Referring to FIG. 1, a conventional process of sending e-mail messages from a source client 110 to a destination client 140 is illustrated. A source client 110 can composes an e-mail message, which is then sent from the source client 110 to a source simple mail transfer protocol (SMTP) server 120. The source SMTP server 120 sends the e-mail message to a destination SMTP server 130, which then sends the e-mail message to the destination client 140. A major drawback in such conventional processes is the ever increasing amount of junk e-mail messages received by the destination clients 140. Such junk e-mail messages include advertisements for numerous goods and services. Users of e-mail systems have been spending an increasing amount of time separating their regular e-mail messages from unwanted e-mail messages.

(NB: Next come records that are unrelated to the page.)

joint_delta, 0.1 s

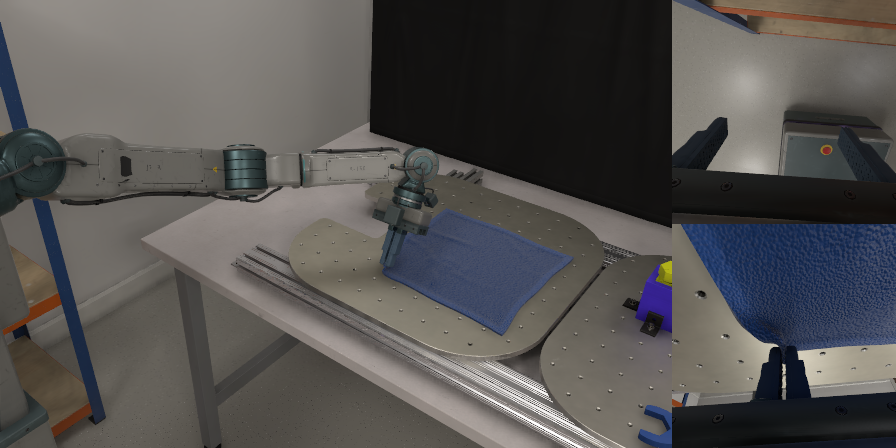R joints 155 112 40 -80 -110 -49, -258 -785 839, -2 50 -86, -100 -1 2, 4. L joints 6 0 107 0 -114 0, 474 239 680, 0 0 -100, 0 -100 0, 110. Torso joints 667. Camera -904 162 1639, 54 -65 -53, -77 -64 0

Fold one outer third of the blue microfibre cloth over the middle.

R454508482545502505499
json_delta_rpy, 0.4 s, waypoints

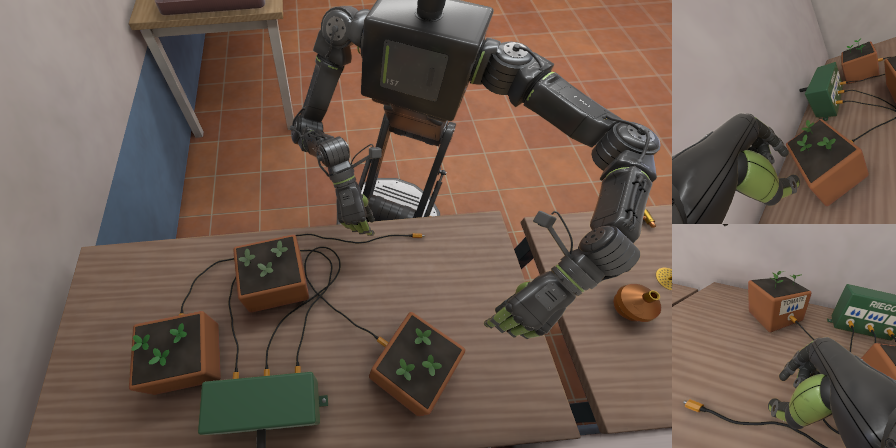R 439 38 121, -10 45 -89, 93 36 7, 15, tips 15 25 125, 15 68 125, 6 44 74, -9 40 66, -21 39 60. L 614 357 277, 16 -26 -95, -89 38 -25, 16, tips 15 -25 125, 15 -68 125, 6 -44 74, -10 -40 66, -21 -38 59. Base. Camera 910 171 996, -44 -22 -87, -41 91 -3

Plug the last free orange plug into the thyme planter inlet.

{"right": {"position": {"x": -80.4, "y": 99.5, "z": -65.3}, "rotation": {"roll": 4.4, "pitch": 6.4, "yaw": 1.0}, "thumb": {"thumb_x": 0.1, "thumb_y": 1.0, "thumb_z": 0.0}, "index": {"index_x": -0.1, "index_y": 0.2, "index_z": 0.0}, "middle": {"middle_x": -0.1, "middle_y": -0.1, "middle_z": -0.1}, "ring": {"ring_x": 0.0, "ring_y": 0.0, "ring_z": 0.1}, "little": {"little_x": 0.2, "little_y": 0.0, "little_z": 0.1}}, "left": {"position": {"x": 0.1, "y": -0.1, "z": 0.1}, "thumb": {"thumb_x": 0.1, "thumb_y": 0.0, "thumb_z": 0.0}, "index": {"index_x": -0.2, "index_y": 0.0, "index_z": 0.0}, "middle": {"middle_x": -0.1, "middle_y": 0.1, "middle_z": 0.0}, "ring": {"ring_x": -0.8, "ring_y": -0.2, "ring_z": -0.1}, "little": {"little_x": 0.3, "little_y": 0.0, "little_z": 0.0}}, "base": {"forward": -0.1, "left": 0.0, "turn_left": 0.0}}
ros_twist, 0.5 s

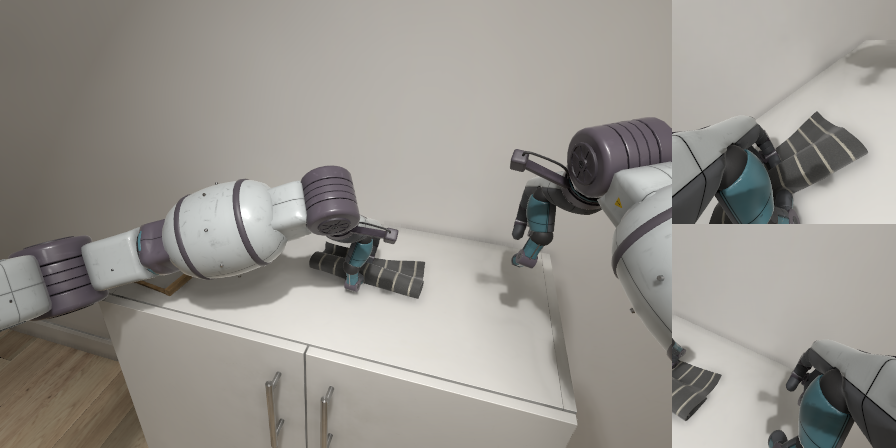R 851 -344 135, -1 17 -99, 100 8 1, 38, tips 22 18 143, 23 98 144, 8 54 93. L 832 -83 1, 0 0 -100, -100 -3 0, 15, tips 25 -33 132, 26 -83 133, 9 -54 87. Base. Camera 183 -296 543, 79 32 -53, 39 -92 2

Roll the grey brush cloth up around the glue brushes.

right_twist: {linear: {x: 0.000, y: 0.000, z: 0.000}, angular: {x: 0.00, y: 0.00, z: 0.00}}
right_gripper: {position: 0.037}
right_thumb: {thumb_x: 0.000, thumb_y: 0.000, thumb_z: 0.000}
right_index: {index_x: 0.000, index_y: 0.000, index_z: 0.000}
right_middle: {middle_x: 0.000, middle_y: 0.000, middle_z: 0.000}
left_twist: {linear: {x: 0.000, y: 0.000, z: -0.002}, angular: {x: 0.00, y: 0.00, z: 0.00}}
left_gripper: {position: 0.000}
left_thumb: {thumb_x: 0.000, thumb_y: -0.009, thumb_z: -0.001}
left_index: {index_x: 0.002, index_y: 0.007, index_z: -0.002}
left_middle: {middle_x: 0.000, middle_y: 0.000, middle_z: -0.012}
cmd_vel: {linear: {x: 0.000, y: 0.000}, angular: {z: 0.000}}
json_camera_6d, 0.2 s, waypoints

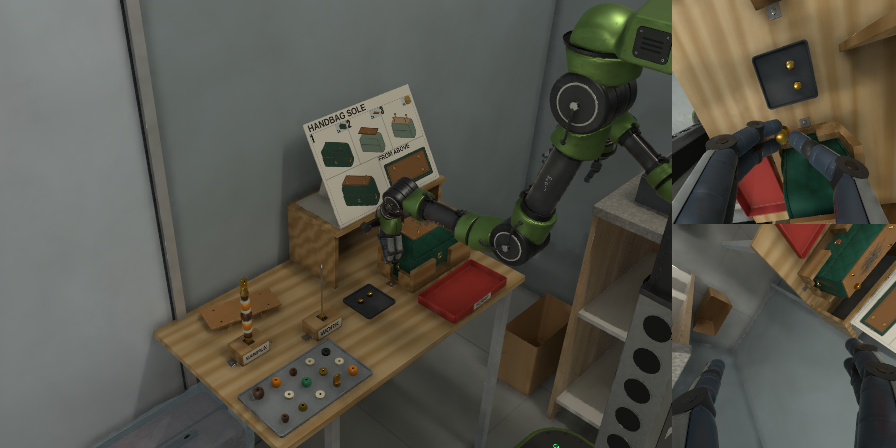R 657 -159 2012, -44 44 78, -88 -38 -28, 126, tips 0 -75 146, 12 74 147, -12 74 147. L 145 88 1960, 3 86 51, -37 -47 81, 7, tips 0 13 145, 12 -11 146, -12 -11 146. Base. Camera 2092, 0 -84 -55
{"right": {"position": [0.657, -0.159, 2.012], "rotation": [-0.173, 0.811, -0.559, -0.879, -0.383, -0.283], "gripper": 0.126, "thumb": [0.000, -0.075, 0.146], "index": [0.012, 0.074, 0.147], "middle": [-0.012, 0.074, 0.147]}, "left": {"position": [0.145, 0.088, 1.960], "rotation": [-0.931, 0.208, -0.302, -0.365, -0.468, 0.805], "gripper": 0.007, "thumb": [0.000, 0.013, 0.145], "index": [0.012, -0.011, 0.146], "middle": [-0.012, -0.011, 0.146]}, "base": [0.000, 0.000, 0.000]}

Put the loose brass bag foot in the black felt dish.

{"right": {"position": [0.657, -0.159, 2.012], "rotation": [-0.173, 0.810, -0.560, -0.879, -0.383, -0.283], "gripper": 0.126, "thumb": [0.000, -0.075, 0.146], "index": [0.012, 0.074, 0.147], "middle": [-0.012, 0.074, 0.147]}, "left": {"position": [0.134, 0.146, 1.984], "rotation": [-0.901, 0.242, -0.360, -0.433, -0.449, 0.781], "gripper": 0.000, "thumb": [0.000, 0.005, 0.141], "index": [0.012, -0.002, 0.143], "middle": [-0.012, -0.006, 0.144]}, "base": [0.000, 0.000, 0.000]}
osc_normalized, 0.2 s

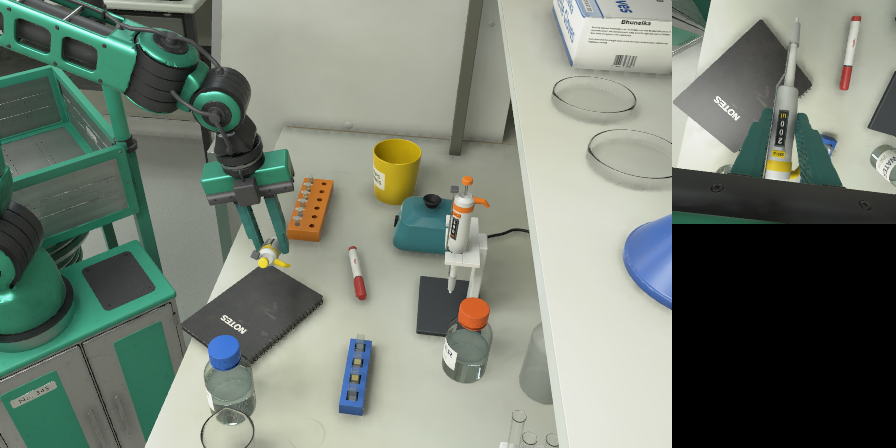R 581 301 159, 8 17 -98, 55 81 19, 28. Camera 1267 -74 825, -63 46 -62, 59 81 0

Attempts have been made to reduce the number of junk e-mail messages received by the destination clients. Some methods require the source client to add descriptive information to the e-mail message so that the destination SMTP server can prevent undesired e-mail messages from being sent to the destination client. These methods are basically ineffective because the senders of junk e-mail messages will not add the descriptive information, which will allow destination clients to block the junk e-mail messages. Additionally, legitimate e-mail senders, unaware of such requirements, are unable to reach the intended recipient.

Another method involves the requirement of a response from the sender to a question related to a human-readable image or other challenge prior to the delivery of the original message. The intent of such a technique is to prevent automated responses by computers sending bulk e-mail which increases the cost of transmitting such bulk e-mail. Such methods not only present barriers to visually impaired users, but technology may eventually be developed that permits an automated response to such challenges.

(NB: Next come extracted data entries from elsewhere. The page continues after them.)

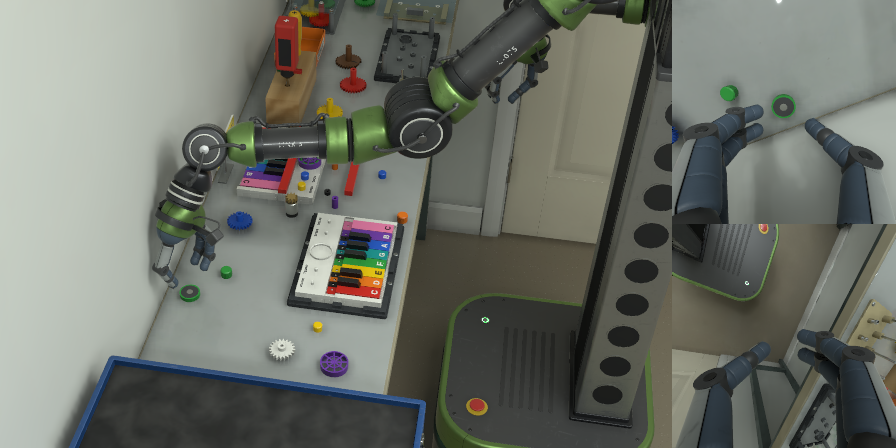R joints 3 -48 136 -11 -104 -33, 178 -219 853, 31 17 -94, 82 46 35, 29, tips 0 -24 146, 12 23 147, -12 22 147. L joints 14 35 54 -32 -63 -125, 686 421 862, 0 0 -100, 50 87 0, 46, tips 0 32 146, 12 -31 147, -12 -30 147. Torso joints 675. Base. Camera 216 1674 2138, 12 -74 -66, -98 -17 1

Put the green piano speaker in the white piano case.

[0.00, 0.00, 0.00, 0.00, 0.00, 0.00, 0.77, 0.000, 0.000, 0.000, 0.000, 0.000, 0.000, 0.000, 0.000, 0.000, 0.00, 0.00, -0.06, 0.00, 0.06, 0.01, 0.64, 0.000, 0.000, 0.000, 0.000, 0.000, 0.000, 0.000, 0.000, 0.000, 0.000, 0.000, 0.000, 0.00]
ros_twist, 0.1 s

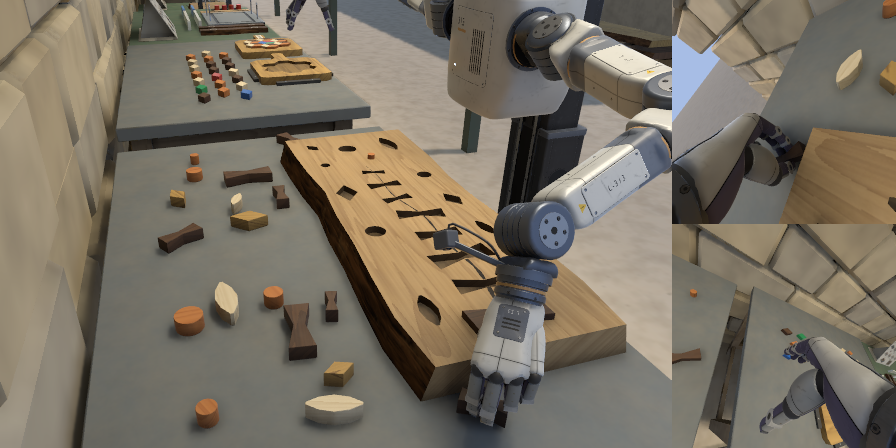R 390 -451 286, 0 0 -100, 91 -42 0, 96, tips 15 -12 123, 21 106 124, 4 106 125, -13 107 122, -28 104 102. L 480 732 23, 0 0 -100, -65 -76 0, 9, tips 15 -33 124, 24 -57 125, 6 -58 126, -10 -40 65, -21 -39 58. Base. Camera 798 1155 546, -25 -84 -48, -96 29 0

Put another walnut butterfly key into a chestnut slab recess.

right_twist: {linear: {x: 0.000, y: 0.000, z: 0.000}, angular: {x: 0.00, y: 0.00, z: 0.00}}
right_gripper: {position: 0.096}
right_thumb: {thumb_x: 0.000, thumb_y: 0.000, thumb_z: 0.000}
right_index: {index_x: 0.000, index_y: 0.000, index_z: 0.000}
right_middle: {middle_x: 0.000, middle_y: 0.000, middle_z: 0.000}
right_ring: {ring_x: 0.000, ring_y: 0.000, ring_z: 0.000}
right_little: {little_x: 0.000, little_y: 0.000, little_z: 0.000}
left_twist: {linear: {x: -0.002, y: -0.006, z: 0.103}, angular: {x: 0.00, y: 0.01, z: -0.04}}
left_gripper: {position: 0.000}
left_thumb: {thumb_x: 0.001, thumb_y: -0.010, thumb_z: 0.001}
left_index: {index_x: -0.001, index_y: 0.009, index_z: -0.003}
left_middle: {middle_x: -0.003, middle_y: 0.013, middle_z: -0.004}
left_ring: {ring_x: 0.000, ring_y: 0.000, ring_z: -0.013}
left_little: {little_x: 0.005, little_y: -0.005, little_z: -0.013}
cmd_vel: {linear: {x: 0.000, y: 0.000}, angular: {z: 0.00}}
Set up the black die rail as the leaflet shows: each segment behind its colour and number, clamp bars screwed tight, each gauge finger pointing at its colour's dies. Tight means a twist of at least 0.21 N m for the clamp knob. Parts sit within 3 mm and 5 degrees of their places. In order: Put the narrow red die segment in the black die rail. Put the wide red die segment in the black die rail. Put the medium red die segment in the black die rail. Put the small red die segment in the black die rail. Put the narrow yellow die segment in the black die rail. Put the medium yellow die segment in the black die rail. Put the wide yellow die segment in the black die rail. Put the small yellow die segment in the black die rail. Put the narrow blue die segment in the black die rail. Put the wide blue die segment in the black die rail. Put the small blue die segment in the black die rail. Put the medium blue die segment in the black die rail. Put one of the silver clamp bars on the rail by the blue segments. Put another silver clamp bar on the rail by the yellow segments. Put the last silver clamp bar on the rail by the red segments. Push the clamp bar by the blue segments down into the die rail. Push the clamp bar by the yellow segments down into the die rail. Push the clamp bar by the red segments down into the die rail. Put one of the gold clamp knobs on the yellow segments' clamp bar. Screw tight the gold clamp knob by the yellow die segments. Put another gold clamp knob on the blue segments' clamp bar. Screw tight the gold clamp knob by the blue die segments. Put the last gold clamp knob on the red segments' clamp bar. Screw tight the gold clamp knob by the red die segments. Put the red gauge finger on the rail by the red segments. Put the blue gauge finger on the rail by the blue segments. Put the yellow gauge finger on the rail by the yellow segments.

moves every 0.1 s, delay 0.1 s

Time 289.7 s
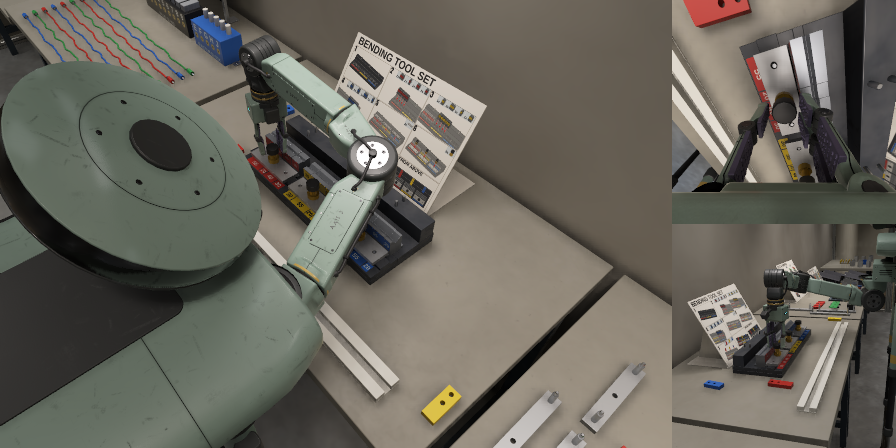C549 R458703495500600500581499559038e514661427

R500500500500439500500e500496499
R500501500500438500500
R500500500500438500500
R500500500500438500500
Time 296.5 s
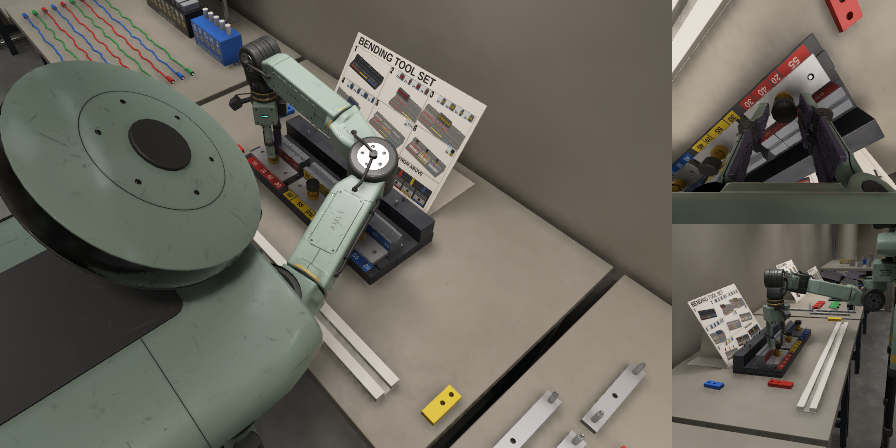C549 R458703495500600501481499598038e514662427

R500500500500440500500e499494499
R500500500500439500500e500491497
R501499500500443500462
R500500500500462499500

Filter-out methods have also been developed. With such filter-out methods, a database of known sources (i.e., source clients) of junk e-mail messages is compiled (e.g., a “black-list”). The destination SMTP server compares the source client's e-mail address to the e-mail addresses in the database and does not send undesired e-mail messages to the destination client. These methods have also proven to be ineffective because of the development of robotic delivery programs. These robotic delivery programs send out thousands of junk e-mail messages and create nonexistent source client e-mail addresses. Thus, when one source client e-mail address is blocked, a new address is created. As a consequence, the database of known sources of junk e-mail messages cannot keep up with changing e-mail addresses created by the robotic delivery programs.

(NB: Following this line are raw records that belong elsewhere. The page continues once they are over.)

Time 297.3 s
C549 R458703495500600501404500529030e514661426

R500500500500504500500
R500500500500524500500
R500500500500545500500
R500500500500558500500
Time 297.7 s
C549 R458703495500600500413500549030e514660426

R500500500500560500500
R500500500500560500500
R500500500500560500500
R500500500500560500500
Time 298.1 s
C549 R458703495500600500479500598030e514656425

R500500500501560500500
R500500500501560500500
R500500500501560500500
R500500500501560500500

Filter-in methods have also been developed. With filter-in methods, a database of known trusted sources of desired e-mail is compiled (e.g., a “white-list”). The destination SMTP server compares the source client's e-mail address to the e-mail addresses in the database and allows delivery only of desired e-mail messages to the destination client. These methods have also proven to be ineffective because of the ability to forge e-mail header information and effectively impersonate a sender. Also, a trusted sender who changes their e-mail address may no longer be able to reach the intended recipient.

Unsolicited or “junk” e-mail has proliferated because a financial barrier does not exist against such mass e-mailings. It generally costs no more to send mail to millions of e-mail accounts than to a single e-mail account. Unsolicited e-mail is responsible for increased network traffic, consumer annoyance, unwanted and offensive content, and if allowed unchecked, can render e-mail less usable. Filters allow users to block specific addresses or filter for keywords, but may allow unwanted e-mail through and may also be responsible for preventing desired e-mail from reaching its destination. The configuration and perfections of such filter-based methods and systems, however, is difficult to install and maintain. To overcome these drawbacks, improved e-mail methods and systems are disclosed herein.

BRIEF SUMMARY

It is a feature of the present invention to provide improved data-processing methods and systems.

It is also a feature of the present invention to provide improved methods and systems for filtering and managing unsolicited e-mail messages.

It is also a feature of the present invention to provide improved methods and systems for electronically transferring funds.

Aspects of the present invention relate to methods and systems for filtering e-mail messages, including reliable incentives for configuring and maintaining a filtering database and methods for transferring funds electronically. A database of pre-approved e-mail addresses from which e-mail messages thereof are approved for transmission to a particular e-mail recipient can be compiled. Thereafter, a particular e-mail address can be automatically compared to the database of pre-approved e-mail addresses, in response to receiving an e-mail message from the particular e-mail address to the particular e-mail recipient. Next, an automatic offering can be provided by a clearinghouse to approve the particular e-mail address for transmission of the e-mail message and subsequent e-mail messages from the particular e-mail address to the particular e-mail recipient in return for a payment thereof if the particular e-mail address does not match a pre-approved e-mail address in the database of pre-approved e-mail addresses.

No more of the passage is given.